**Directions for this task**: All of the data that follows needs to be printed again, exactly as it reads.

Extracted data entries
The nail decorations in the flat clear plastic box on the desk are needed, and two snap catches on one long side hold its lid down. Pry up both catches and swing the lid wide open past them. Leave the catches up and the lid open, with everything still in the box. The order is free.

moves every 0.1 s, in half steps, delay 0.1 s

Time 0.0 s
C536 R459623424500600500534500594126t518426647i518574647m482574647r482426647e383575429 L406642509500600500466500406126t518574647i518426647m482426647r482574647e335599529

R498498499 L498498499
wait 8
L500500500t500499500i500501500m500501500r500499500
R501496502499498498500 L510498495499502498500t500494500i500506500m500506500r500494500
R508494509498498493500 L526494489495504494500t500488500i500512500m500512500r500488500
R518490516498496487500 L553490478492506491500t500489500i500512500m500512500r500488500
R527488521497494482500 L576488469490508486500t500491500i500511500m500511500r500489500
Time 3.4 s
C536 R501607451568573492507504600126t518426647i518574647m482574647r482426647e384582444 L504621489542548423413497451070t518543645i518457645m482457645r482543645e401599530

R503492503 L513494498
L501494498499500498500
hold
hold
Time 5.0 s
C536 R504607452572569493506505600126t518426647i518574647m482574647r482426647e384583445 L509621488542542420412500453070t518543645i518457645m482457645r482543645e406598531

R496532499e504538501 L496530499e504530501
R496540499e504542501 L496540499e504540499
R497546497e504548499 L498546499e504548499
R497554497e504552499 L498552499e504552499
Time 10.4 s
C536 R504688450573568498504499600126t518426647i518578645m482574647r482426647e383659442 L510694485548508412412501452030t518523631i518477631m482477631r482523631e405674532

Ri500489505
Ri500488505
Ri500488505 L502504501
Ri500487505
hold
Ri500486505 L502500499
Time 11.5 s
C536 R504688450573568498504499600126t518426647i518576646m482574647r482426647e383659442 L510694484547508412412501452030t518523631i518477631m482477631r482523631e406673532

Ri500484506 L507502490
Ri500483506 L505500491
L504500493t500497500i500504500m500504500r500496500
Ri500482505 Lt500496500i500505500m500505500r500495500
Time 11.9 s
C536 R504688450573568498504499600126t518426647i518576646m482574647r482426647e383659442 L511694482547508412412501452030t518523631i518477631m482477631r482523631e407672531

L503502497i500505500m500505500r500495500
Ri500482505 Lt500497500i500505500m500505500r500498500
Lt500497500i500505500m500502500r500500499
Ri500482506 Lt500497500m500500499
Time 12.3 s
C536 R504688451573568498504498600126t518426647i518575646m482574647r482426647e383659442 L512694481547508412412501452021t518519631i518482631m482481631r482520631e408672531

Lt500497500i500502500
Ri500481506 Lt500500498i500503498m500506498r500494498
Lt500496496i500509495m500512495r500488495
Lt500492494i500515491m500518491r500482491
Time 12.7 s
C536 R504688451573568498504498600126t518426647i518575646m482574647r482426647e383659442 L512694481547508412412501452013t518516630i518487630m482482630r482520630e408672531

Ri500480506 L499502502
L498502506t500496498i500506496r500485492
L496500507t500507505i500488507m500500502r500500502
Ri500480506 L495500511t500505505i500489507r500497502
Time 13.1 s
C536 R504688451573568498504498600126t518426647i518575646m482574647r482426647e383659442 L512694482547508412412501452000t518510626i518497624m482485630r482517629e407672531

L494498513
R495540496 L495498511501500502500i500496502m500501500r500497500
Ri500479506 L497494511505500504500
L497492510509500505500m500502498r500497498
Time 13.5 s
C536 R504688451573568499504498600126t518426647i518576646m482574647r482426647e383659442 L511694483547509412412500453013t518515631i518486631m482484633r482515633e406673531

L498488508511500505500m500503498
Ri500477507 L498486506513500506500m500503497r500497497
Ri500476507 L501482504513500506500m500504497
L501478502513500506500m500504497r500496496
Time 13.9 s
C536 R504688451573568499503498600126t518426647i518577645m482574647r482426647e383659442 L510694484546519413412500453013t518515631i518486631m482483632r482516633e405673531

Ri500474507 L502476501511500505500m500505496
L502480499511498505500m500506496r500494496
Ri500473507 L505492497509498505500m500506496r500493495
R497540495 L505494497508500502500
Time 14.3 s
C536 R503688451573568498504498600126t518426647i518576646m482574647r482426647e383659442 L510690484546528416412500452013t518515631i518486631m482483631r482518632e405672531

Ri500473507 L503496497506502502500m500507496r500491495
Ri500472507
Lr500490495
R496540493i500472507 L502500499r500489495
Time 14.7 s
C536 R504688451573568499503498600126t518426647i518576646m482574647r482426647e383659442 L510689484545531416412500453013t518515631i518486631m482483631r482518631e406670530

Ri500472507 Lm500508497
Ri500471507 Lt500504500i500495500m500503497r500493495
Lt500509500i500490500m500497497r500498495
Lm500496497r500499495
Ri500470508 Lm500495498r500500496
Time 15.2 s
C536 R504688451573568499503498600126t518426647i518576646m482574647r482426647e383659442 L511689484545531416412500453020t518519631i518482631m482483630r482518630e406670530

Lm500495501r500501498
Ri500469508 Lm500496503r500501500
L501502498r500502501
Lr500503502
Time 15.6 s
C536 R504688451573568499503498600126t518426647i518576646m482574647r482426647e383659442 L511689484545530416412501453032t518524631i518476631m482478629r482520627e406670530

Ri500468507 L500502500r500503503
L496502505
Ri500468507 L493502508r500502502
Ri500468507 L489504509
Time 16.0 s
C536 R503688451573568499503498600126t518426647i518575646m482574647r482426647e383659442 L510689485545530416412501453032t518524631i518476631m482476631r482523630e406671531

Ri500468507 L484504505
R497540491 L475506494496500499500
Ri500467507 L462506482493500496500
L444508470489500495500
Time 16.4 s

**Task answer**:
The nail decorations in the flat clear plastic box on the desk are needed, and two snap catches on one long side hold its lid down. Pry up both catches and swing the lid wide open past them. Leave the catches up and the lid open, with everything still in the box. The order is free.

moves every 0.1 s, in half steps, delay 0.1 s

Time 0.0 s
C536 R459623424500600500534500594126t518426647i518574647m482574647r482426647e383575429 L406642509500600500466500406126t518574647i518426647m482426647r482574647e335599529

R498498499 L498498499
wait 8
L500500500t500499500i500501500m500501500r500499500
R501496502499498498500 L510498495499502498500t500494500i500506500m500506500r500494500
R508494509498498493500 L526494489495504494500t500488500i500512500m500512500r500488500
R518490516498496487500 L553490478492506491500t500489500i500512500m500512500r500488500
R527488521497494482500 L576488469490508486500t500491500i500511500m500511500r500489500
Time 3.4 s
C536 R501607451568573492507504600126t518426647i518574647m482574647r482426647e384582444 L504621489542548423413497451070t518543645i518457645m482457645r482543645e401599530

R503492503 L513494498
L501494498499500498500
hold
hold
Time 5.0 s
C536 R504607452572569493506505600126t518426647i518574647m482574647r482426647e384583445 L509621488542542420412500453070t518543645i518457645m482457645r482543645e406598531

R496532499e504538501 L496530499e504530501
R496540499e504542501 L496540499e504540499
R497546497e504548499 L498546499e504548499
R497554497e504552499 L498552499e504552499
Time 10.4 s
C536 R504688450573568498504499600126t518426647i518578645m482574647r482426647e383659442 L510694485548508412412501452030t518523631i518477631m482477631r482523631e405674532

Ri500489505
Ri500488505
Ri500488505 L502504501
Ri500487505
hold
Ri500486505 L502500499
Time 11.5 s
C536 R504688450573568498504499600126t518426647i518576646m482574647r482426647e383659442 L510694484547508412412501452030t518523631i518477631m482477631r482523631e406673532

Ri500484506 L507502490
Ri500483506 L505500491
L504500493t500497500i500504500m500504500r500496500
Ri500482505 Lt500496500i500505500m500505500r500495500
Time 11.9 s
C536 R504688450573568498504499600126t518426647i518576646m482574647r482426647e383659442 L511694482547508412412501452030t518523631i518477631m482477631r482523631e407672531

L503502497i500505500m500505500r500495500
Ri500482505 Lt500497500i500505500m500505500r500498500
Lt500497500i500505500m500502500r500500499
Ri500482506 Lt500497500m500500499
Time 12.3 s
C536 R504688451573568498504498600126t518426647i518575646m482574647r482426647e383659442 L512694481547508412412501452021t518519631i518482631m482481631r482520631e408672531

Lt500497500i500502500
Ri500481506 Lt500500498i500503498m500506498r500494498
Lt500496496i500509495m500512495r500488495
Lt500492494i500515491m500518491r500482491
Time 12.7 s
C536 R504688451573568498504498600126t518426647i518575646m482574647r482426647e383659442 L512694481547508412412501452013t518516630i518487630m482482630r482520630e408672531

Ri500480506 L499502502
L498502506t500496498i500506496r500485492
L496500507t500507505i500488507m500500502r500500502
Ri500480506 L495500511t500505505i500489507r500497502
Time 13.1 s
C536 R504688451573568498504498600126t518426647i518575646m482574647r482426647e383659442 L512694482547508412412501452000t518510626i518497624m482485630r482517629e407672531

L494498513
R495540496 L495498511501500502500i500496502m500501500r500497500
Ri500479506 L497494511505500504500
L497492510509500505500m500502498r500497498
Time 13.5 s
C536 R504688451573568499504498600126t518426647i518576646m482574647r482426647e383659442 L511694483547509412412500453013t518515631i518486631m482484633r482515633e406673531

L498488508511500505500m500503498
Ri500477507 L498486506513500506500m500503497r500497497
Ri500476507 L501482504513500506500m500504497
L501478502513500506500m500504497r500496496
Time 13.9 s
C536 R504688451573568499503498600126t518426647i518577645m482574647r482426647e383659442 L510694484546519413412500453013t518515631i518486631m482483632r482516633e405673531

Ri500474507 L502476501511500505500m500505496
L502480499511498505500m500506496r500494496
Ri500473507 L505492497509498505500m500506496r500493495
R497540495 L505494497508500502500
Time 14.3 s
C536 R503688451573568498504498600126t518426647i518576646m482574647r482426647e383659442 L510690484546528416412500452013t518515631i518486631m482483631r482518632e405672531

Ri500473507 L503496497506502502500m500507496r500491495
Ri500472507
Lr500490495
R496540493i500472507 L502500499r500489495
Time 14.7 s
C536 R504688451573568499503498600126t518426647i518576646m482574647r482426647e383659442 L510689484545531416412500453013t518515631i518486631m482483631r482518631e406670530

Ri500472507 Lm500508497
Ri500471507 Lt500504500i500495500m500503497r500493495
Lt500509500i500490500m500497497r500498495
Lm500496497r500499495
Ri500470508 Lm500495498r500500496
Time 15.2 s
C536 R504688451573568499503498600126t518426647i518576646m482574647r482426647e383659442 L511689484545531416412500453020t518519631i518482631m482483630r482518630e406670530

Lm500495501r500501498
Ri500469508 Lm500496503r500501500
L501502498r500502501
Lr500503502
Time 15.6 s
C536 R504688451573568499503498600126t518426647i518576646m482574647r482426647e383659442 L511689484545530416412501453032t518524631i518476631m482478629r482520627e406670530

Ri500468507 L500502500r500503503
L496502505
Ri500468507 L493502508r500502502
Ri500468507 L489504509
Time 16.0 s
C536 R503688451573568499503498600126t518426647i518575646m482574647r482426647e383659442 L510689485545530416412501453032t518524631i518476631m482476631r482523630e406671531

Ri500468507 L484504505
R497540491 L475506494496500499500
Ri500467507 L462506482493500496500
L444508470489500495500
Time 16.4 s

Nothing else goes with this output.